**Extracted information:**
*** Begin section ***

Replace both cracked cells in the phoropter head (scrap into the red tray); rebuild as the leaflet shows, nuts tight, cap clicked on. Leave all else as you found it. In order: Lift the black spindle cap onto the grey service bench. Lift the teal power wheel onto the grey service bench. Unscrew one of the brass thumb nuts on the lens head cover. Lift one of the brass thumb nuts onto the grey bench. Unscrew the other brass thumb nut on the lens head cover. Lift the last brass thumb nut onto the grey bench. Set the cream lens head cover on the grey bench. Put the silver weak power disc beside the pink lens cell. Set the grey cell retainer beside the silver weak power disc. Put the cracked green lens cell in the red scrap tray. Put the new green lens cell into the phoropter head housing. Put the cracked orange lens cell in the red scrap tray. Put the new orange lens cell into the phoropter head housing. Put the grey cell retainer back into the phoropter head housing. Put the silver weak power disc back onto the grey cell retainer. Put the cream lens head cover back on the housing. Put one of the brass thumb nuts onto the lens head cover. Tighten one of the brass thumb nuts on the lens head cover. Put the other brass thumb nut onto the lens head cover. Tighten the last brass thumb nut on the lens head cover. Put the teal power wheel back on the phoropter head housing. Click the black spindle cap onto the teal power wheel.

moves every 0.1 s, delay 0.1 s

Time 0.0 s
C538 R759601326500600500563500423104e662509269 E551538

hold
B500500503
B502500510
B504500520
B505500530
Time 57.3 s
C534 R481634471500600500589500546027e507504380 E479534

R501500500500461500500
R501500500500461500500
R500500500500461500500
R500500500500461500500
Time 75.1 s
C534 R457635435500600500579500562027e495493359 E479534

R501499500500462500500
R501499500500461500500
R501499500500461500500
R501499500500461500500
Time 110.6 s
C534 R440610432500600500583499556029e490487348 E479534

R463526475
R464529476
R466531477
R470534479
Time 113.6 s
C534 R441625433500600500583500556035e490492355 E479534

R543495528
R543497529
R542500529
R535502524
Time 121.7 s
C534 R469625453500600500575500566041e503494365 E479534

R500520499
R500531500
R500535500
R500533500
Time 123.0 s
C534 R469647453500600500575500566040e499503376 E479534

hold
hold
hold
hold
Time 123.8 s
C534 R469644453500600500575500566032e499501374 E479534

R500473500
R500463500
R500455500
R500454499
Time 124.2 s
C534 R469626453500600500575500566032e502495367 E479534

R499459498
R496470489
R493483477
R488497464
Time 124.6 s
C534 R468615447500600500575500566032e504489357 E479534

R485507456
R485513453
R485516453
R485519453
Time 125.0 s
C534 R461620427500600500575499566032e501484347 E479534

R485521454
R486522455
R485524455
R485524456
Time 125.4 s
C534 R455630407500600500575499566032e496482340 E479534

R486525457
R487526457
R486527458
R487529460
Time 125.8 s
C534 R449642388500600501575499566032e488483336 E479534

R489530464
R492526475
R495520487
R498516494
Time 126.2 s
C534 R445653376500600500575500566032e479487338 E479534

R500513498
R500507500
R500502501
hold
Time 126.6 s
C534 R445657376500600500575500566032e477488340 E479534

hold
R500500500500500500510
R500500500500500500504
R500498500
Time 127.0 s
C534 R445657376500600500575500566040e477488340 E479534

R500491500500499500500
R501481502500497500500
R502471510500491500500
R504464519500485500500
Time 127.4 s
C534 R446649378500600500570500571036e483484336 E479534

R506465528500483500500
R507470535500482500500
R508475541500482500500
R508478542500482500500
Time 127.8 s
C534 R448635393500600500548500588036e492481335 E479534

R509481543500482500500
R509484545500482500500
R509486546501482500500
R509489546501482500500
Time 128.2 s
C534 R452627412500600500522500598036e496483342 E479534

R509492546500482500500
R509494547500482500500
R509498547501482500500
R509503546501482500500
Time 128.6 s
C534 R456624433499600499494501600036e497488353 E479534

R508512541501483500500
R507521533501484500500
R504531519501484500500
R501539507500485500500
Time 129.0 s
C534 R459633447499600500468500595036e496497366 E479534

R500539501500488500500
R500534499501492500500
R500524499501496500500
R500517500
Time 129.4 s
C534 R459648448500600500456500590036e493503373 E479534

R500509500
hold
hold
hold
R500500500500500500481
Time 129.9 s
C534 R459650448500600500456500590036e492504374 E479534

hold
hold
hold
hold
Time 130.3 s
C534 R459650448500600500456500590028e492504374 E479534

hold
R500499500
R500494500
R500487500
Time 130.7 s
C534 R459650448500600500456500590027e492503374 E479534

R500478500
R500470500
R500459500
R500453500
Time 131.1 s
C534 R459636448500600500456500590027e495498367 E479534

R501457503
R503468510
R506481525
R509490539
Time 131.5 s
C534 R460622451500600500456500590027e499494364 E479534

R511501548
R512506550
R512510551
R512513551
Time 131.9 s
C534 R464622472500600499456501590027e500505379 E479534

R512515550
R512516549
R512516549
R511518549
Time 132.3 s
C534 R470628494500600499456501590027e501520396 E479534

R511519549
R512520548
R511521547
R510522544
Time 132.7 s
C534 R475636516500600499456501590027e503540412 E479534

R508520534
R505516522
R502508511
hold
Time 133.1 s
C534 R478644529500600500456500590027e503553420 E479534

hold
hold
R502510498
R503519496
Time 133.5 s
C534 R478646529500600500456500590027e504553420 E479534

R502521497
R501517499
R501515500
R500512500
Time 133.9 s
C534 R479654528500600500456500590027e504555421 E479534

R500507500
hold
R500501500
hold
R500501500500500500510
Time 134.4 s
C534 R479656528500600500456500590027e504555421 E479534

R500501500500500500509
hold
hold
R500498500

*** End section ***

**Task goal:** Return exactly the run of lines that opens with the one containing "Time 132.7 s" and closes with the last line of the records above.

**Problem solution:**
Time 132.7 s
C534 R475636516500600499456501590027e503540412 E479534

R508520534
R505516522
R502508511
hold
Time 133.1 s
C534 R478644529500600500456500590027e503553420 E479534

hold
hold
R502510498
R503519496
Time 133.5 s
C534 R478646529500600500456500590027e504553420 E479534

R502521497
R501517499
R501515500
R500512500
Time 133.9 s
C534 R479654528500600500456500590027e504555421 E479534

R500507500
hold
R500501500
hold
R500501500500500500510
Time 134.4 s
C534 R479656528500600500456500590027e504555421 E479534

R500501500500500500509
hold
hold
R500498500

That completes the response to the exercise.